08 Apr Lighting Project Trees: Indoor Forest
Lighting projectors and cables hang from the spindly branches of chunky black trees inside this penthouse bar and nightclub in Paris by French designer Mathieu Lehanneur.
Named Electric, the music venue features soundproofed music rooms, an outdoor terrace and a dance floor facing out over the city skyline.
Mathieu Lehanneur collaborated with architect Ana Moussinet to design the interior and added split levels to define different zones.
By day, sofas and trunk-shaped stools can be dotted around the space to form lounge seating areas. By night, these are stored away to open up a ballroom with a rippled DJ booth.
Faceted windows and diagonal panels give texture to the walls in one of the spaces. Others can be used as screens for lighting and video projections.
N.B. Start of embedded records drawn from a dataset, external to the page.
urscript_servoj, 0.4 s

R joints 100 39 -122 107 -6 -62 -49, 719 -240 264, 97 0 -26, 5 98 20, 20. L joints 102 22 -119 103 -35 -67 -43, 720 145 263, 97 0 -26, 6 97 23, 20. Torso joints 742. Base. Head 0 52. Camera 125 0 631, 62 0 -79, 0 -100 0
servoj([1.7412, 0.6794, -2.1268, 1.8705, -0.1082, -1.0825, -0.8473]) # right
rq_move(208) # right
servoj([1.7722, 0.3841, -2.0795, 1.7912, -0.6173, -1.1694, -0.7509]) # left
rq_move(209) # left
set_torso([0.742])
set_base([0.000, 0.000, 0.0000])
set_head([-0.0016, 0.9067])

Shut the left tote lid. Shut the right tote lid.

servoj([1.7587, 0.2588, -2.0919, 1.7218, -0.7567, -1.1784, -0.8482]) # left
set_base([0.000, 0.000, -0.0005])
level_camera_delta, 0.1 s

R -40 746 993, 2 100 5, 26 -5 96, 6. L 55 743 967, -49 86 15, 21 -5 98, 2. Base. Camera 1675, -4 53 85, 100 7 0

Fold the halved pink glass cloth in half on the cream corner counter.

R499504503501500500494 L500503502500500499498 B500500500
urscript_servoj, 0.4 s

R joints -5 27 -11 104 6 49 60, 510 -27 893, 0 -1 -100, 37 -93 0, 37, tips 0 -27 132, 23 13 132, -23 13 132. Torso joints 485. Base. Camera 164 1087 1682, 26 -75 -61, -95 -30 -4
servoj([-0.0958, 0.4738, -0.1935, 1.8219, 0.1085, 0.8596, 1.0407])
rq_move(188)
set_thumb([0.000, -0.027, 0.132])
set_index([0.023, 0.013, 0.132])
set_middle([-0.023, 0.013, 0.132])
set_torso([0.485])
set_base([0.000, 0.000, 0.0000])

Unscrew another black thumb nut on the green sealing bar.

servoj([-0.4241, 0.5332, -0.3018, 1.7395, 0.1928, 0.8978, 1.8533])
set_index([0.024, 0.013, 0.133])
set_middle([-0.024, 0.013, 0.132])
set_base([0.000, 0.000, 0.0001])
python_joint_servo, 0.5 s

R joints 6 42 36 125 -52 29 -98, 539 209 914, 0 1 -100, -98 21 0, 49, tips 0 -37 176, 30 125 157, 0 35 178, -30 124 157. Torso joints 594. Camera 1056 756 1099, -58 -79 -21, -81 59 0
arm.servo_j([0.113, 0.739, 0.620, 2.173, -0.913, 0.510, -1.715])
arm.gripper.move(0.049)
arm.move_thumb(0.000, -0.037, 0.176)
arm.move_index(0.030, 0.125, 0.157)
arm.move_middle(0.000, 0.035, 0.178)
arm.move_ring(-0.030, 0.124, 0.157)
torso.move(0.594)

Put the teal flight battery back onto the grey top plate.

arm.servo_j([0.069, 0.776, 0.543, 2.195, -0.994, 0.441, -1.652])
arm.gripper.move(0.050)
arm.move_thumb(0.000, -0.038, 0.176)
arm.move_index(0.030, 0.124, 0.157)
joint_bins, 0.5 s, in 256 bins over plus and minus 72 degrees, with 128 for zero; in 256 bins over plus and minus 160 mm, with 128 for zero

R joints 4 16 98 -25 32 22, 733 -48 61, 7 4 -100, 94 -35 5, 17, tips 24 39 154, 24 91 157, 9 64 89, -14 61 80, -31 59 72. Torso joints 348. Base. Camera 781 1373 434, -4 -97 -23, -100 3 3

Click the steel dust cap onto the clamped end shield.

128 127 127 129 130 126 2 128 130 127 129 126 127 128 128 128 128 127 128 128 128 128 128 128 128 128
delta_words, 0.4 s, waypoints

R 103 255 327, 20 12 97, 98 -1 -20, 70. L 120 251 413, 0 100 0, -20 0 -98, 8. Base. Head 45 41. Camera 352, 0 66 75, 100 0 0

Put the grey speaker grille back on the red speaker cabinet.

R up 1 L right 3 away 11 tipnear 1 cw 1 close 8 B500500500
Impressive by day, magical by night, Electric is a venue which never sleeps. A lounge interspersed with soundproofed modules and an 80m2 terrace, Electric is a space equipped with a mixing console whose ballroom floor provides a new perspective over Paris, integrating the ring road as a perpetually moving graphic foreground facing the metal mesh of the Eiffel Tower.
“If Alice in Wonderland had liked rock this is where she would have spent her days and nights…” summarised Mathieu Lehanneur. Electric, the new cultural platform in Paris, is already an event in itself: a 1,000 m2 penthouse in which the designer has devised a canopy of sound suspended between heaven and earth, monumental electrical braids emerging like pitch black trees.
A huge trompe l’œil window onto the city, surrounded by streams of LED lights, is an ultimate nod to a new Versailles, Electric has already been chosen by We Love Art, and Kavinski for the global launch of his next album, and Ducasse… Meanwhile there are already rumours about the installation of an enormous open-air swimming-pool on the site of the car park this summer.
A result of the high creative demands of the management ensured by curator John Michael Ramirez whose range of artists contributes to the cultural distinction of the venue: Greater Paris has found its centre of gravity.